Pharmanovia, a global pharmaceutical company that revitalizes, extends, and expands the lifecycle of already-established medicines, will handle local clinical and regulatory activities and be responsible for all ongoing and future clinical studies in Europe and MENA, per the agreement. Axsome will receive an upfront payment of $66 million and is eligible to receive sales-based and other milestones totaling up to $101 million.
“We are pleased to collaborate with Pharmanovia, a company which shares our excitement and commitment to maximize the potential of Sunosi for patients worldwide,” says Herriot Tabuteau, MD, CEO of Axsome, in a press release. “Pharmanovia’s strong commercial platform is well suited to expand the availability of and access for this important treatment across Europe and MENA.”
Axsome acquired Sunosi from Jazz Pharmaceuticals last May. Sunosi received US Food and Drug Administration approval on March 20, 2019, and was designated a Schedule IV medicine by the US Drug Enforcement Agency on June 17, 2019.

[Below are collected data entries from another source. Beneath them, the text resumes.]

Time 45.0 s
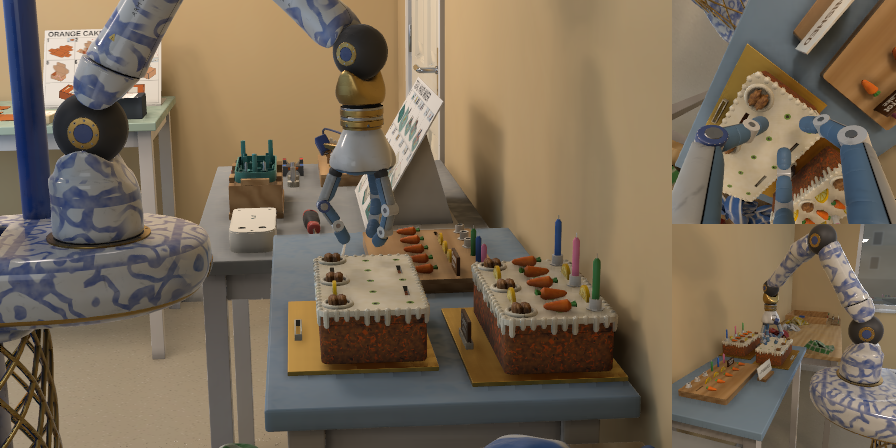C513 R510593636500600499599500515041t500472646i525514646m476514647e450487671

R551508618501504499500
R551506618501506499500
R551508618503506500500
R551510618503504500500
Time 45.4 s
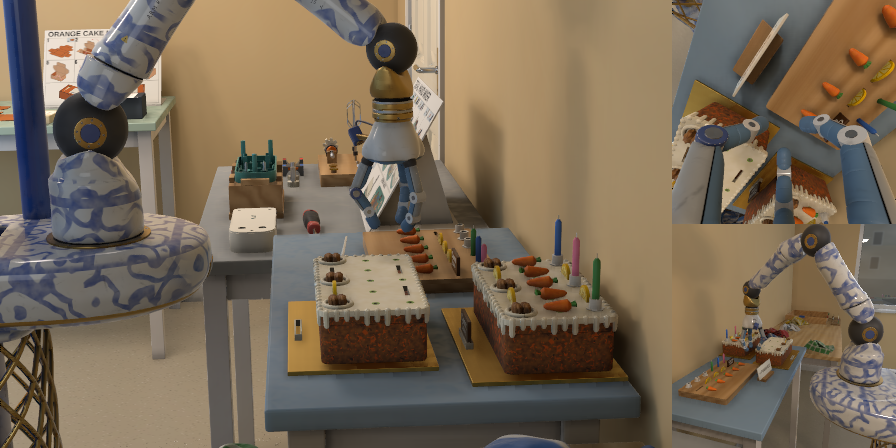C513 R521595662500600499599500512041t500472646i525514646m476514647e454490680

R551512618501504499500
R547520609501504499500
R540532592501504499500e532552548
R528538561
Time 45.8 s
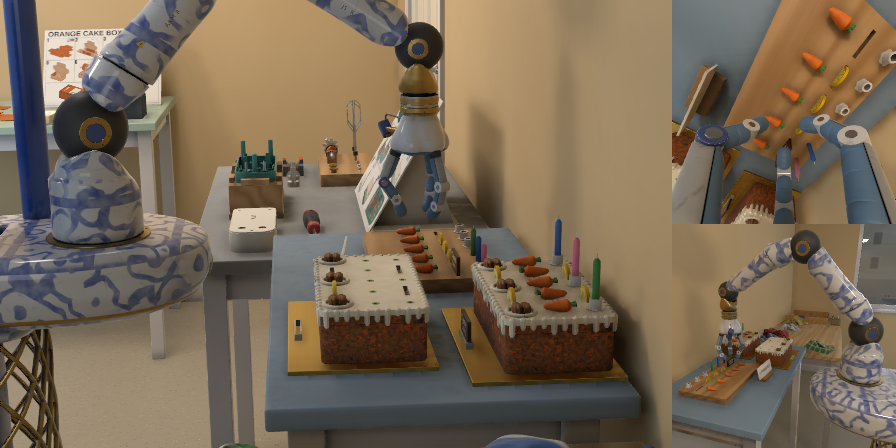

Sunosi was approved by the European Medicines Agency in 2020 based on data from randomized placebo-controlled studies in patients with excessive daytime sleepiness associated with narcolepsy or obstructive sleep apnea that demonstrated the superiority of Sunosi relative to placebo.
According to Pharmanovia CEO James Burt in a press release, a phase 3 study and longer-term extension study exploring the safety and effectiveness of Sunosi in children with narcolepsy will be initiated by Pharmanovia with the aim of bringing the therapy to young people affected by the disease.